A 25-foot ladder leans against a wall so that it is 20 feet high at the top. The ladder is moved so that the base of the ladder travels toward the wall twice the distance that the top of the ladder moves up. How much higher is the top of the ladder now? (Hint: Let 15-2x be the distance from the base of the ladder to the wall.)

Therefore the top of the ladder moves up 4 ft.

Explanation:

Given that a 25 foot ladder incline against a wall. So the top of it is 20 feet high.

It forms a right angled triangle.

Here Altitude = 20 foot, hypotenuses = 25 feet

Let the base = x

We applying the Pythagorean Theorem

Altitude² + base² = hypotenuses²

⇒20²+x² = 25²

⇒x² = 625-400

⇒x² = 225

⇒x=15 foot

The distance between the bottom of the ladder and wall is 15 feet.

Again given that, the ladder is moved so that ladder travels toward wall twice the distance that the top of the ladder moves up.

Consider the top of the ladder moves up y feet.
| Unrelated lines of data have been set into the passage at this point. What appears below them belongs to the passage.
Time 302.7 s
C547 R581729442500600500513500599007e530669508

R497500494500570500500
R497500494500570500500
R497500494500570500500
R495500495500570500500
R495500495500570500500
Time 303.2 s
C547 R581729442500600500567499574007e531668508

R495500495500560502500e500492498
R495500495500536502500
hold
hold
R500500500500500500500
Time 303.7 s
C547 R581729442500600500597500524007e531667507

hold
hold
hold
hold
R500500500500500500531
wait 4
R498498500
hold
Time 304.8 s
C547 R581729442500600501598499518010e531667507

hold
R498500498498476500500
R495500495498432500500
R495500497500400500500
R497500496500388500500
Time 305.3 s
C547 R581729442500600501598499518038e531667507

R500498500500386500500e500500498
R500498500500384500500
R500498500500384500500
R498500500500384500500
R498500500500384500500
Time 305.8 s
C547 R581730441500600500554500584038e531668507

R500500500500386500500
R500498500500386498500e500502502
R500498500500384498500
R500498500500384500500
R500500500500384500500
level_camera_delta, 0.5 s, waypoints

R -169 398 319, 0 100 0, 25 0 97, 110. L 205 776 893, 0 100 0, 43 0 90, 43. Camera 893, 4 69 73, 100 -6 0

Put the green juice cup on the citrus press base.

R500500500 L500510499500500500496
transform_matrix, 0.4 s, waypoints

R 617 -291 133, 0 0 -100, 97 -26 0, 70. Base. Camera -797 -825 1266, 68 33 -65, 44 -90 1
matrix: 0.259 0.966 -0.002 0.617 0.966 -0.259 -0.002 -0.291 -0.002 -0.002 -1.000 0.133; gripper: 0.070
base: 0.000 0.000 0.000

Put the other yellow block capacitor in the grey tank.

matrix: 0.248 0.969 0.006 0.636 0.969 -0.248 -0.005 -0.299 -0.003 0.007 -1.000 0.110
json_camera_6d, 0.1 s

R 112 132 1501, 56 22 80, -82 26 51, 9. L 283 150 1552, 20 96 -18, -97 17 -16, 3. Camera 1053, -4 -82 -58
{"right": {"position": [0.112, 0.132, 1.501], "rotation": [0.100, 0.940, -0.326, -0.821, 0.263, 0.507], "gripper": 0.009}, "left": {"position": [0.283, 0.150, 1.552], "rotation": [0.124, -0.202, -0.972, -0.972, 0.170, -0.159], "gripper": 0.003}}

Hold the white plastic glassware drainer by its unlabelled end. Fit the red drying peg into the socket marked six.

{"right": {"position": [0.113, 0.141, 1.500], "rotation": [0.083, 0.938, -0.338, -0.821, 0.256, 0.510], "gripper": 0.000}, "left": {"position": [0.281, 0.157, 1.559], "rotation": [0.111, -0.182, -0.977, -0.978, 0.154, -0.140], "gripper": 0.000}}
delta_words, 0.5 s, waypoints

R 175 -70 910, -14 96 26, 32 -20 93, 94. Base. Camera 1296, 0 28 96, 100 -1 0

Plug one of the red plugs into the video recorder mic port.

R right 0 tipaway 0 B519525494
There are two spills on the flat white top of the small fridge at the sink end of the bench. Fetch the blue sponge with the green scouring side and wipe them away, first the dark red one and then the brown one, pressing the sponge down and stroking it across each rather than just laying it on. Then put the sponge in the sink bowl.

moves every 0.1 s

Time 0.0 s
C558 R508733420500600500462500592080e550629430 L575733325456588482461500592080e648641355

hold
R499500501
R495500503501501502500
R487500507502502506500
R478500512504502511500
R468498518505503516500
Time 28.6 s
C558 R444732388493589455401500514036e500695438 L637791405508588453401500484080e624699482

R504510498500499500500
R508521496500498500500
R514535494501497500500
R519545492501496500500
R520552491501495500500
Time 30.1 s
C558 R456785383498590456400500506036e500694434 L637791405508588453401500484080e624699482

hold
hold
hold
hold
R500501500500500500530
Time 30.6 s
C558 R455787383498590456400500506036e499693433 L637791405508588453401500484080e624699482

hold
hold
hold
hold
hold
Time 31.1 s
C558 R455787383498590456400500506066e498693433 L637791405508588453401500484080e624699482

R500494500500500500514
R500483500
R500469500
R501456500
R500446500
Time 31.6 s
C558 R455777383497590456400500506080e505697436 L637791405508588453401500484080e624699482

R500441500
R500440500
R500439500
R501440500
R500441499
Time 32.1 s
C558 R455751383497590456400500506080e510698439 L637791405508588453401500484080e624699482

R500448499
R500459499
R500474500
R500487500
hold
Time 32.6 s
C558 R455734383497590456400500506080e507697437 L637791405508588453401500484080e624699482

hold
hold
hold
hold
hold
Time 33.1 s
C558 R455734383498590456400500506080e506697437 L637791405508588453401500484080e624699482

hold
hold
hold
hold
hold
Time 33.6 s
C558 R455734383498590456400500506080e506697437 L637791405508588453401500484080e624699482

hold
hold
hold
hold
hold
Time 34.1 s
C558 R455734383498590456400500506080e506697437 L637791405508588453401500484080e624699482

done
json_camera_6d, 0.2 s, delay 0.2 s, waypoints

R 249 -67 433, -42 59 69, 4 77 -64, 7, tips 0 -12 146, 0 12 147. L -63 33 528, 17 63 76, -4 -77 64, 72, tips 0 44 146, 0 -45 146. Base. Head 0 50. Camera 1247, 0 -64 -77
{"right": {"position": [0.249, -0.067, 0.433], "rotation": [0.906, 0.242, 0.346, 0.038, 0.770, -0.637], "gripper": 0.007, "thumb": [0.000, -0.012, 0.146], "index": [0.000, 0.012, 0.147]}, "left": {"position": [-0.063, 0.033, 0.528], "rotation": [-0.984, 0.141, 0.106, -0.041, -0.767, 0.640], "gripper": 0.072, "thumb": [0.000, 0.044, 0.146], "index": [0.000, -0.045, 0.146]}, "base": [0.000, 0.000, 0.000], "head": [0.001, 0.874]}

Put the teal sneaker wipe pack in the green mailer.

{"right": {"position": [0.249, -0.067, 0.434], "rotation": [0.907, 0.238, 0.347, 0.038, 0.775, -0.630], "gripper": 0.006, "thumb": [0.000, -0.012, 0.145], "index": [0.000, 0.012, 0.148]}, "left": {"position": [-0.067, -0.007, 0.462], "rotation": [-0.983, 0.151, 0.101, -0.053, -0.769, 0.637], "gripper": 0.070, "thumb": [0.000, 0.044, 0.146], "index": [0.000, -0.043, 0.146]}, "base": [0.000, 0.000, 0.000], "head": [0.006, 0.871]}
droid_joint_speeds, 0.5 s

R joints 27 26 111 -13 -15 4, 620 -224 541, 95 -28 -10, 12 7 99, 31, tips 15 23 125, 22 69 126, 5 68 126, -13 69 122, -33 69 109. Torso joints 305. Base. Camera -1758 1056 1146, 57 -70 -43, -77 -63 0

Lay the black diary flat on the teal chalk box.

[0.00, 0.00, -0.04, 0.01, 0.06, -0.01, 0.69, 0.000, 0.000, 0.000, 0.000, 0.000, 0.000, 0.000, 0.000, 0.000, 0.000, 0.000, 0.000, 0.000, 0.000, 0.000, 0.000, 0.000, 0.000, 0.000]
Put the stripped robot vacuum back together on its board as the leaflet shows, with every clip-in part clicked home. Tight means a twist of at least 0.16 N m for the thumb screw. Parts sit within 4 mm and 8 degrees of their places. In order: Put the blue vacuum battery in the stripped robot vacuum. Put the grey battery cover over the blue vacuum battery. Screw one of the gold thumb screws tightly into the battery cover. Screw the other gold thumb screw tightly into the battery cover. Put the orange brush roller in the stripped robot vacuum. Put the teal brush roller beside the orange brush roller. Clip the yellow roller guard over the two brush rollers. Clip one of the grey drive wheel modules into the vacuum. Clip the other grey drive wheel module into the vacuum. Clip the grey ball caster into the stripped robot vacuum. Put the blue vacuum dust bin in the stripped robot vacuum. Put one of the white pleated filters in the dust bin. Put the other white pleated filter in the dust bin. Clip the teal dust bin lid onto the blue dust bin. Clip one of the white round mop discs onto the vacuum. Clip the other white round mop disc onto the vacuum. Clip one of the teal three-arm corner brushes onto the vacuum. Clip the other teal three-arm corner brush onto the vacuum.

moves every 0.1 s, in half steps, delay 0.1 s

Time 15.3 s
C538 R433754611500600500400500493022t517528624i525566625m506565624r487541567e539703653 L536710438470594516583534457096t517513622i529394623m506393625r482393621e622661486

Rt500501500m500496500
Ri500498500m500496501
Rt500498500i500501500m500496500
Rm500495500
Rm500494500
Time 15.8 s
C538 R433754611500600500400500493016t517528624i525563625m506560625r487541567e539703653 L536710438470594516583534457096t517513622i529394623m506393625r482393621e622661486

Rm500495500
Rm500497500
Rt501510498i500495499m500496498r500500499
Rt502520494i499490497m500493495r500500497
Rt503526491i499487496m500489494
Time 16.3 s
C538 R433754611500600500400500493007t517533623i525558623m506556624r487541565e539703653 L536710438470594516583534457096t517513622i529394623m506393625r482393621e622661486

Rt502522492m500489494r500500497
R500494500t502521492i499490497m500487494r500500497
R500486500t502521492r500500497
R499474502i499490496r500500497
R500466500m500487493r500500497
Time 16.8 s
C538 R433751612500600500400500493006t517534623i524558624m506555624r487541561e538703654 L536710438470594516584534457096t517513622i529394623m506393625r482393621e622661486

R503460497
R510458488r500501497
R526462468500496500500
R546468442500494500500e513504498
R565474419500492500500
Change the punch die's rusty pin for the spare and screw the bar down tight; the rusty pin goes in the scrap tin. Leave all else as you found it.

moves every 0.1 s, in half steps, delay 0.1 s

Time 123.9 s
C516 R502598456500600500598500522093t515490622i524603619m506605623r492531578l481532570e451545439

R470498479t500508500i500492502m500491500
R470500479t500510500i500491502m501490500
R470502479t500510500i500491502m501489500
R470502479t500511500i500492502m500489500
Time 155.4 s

So, The bottom of the ladder moves towards wall = 2y.

(15-2y) feet is the distance between the wall and the bottom of the ladder.

And the top of the ladder is = (20+y)

Now base = 15-2y, altitude = 20+y and hypotenuse = 25

Applying Pythagorean Theorem,

(20+y) ² + (15-2y) ²=25²

⇒400+40y+y²+225-60y+4y²=625

⇒5y²-20y+625=625

⇒5y²-20y=0

⇒5y (y-4) = 0

⇒y=0,4

y=0 does not make sense.

∴y=4 ft

Therefore the top of the ladder moves up 4 ft.